Chen Xiangning, Balko Justin M, Ling Fei, Jin Yabin, Gonzalez Anneliese, Zhao Zhongming, Chen Jingchun
410 AI, LLC, 10 Plummer Ct, Germantown, MD, 20876, USA.
Department of Medicine, Vanderbilt-Ingram Cancer Center, Vanderbilt University Medical Center, 2101 W End Ave, Nashville, TN, 37240, USA.
Heliyon. 2023 Mar 23;9(4):e14819. doi: 10.1016/j.heliyon.2023.e14819. eCollection 2023 Apr.

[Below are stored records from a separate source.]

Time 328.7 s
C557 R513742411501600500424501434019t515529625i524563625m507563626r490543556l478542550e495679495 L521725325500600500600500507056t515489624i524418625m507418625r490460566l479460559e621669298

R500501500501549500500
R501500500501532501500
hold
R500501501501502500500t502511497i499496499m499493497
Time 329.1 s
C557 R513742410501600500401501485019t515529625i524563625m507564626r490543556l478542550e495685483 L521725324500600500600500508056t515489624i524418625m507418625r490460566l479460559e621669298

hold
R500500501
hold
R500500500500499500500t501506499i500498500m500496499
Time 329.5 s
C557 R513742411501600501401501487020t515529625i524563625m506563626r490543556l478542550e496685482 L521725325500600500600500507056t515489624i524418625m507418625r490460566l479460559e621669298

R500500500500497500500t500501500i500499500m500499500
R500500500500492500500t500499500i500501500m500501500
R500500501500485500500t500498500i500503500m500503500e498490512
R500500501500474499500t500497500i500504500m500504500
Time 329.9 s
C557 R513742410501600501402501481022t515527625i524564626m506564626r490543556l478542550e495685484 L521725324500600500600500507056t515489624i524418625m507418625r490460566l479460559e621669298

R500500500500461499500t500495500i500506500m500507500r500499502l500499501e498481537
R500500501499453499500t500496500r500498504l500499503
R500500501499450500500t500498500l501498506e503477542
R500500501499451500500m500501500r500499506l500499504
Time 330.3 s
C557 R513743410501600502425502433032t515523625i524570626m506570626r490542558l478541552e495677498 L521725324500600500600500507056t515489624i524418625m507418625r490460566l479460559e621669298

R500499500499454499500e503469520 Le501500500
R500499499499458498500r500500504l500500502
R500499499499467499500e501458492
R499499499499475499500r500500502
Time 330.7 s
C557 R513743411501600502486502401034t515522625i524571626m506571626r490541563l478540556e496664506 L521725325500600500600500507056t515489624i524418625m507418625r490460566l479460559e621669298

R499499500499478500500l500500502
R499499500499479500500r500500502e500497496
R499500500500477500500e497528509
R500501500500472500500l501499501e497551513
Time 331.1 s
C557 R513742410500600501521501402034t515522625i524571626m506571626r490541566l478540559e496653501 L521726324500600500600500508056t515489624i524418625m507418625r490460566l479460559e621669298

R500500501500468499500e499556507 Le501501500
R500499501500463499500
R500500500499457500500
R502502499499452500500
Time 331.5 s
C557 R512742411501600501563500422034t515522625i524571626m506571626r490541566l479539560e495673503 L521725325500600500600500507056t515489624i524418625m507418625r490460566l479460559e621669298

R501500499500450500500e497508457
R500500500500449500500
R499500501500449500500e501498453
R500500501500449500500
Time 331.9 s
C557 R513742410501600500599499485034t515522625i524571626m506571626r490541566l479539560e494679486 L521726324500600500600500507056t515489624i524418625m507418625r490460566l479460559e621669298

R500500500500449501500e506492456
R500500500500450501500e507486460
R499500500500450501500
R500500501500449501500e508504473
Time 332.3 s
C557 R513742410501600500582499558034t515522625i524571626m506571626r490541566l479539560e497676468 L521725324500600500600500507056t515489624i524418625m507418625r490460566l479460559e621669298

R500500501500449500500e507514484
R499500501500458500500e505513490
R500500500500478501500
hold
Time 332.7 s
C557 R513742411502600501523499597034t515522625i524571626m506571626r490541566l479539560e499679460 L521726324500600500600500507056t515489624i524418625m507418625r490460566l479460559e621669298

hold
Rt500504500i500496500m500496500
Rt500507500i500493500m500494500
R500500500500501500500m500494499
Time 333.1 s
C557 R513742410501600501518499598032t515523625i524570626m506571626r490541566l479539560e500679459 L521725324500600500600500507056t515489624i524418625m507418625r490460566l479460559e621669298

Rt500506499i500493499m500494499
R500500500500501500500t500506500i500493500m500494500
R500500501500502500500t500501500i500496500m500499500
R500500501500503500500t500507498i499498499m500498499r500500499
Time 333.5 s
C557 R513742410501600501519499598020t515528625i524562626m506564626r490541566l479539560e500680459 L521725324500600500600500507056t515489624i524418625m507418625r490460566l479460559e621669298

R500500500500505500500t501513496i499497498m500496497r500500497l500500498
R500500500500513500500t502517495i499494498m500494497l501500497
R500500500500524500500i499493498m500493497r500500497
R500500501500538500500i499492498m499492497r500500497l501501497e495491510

Triple negative breast cancers (TNBCs) are tumors with a poor treatment response and prognosis. In this study, we propose a new approach, candidate extraction from convolutional neural network (CNN) elements (CECE), for discovery of biomarkers for TNBCs. We used the GSE96058 and GSE81538 datasets to build a CNN model to classify TNBCs and non-TNBCs and used the model to make TNBC predictions for two additional datasets, the cancer genome atlas (TCGA) breast cancer RNA sequencing data and the data from Fudan University Shanghai Cancer Center (FUSCC). Using correctly predicted TNBCs from the GSE96058 and TCGA datasets, we calculated saliency maps for these subjects and extracted the genes that the CNN model used to separate TNBCs from non-TNBCs. Among the TNBC signature patterns that the CNN models learned from the training data, we found a set of 21 genes that can classify TNBCs into two major classes, or CECE subtypes, with distinct overall survival rates ( = 0.0074). We replicated this subtype classification in the FUSCC dataset using the same 21 genes, and the two subtypes had similar differential overall survival rates ( = 0.0490). When all TNBCs were combined from the 3 datasets, the CECE II subtype had a hazard ratio of 1.94 (95% CI, 1.25-3.01; = 0.0032). The results demonstrate that the spatial patterns learned by the CNN models can be utilized to discover interacting biomarkers otherwise unlikely to be identified by traditional approaches.
三阴性乳腺癌(TNBC)是治疗反应和预后较差的肿瘤。在本研究中,我们提出了一种新方法,即从卷积神经网络(CNN)元素中提取候选物(CECE),用于发现TNBC的生物标志物。我们使用GSE96058和GSE81538数据集构建了一个CNN模型来区分TNBC和非TNBC,并使用该模型对另外两个数据集进行TNBC预测,这两个数据集分别是癌症基因组图谱(TCGA)乳腺癌RNA测序数据和复旦大学附属肿瘤医院(FUSCC)的数据。利用GSE96058和TCGA数据集中预测正确的TNBC,我们计算了这些样本的显著性图,并提取了CNN模型用于区分TNBC和非TNBC的基因。在CNN模型从训练数据中学到的TNBC特征模式中,我们发现一组21个基因可以将TNBC分为两个主要类别,即CECE亚型,其总生存率明显不同(P = 0.0074)。我们使用相同的21个基因在FUSCC数据集中重复了这种亚型分类,并且这两个亚型具有相似的总生存率差异(P = 0.0490)。当将3个数据集中的所有TNBC合并时,CECE II亚型的风险比为1.94(95% CI,1.25 - 3.01;P = 0.0032)。结果表明,CNN模型学到的空间模式可用于发现相互作用的生物标志物,而这些生物标志物用传统方法不太可能被识别。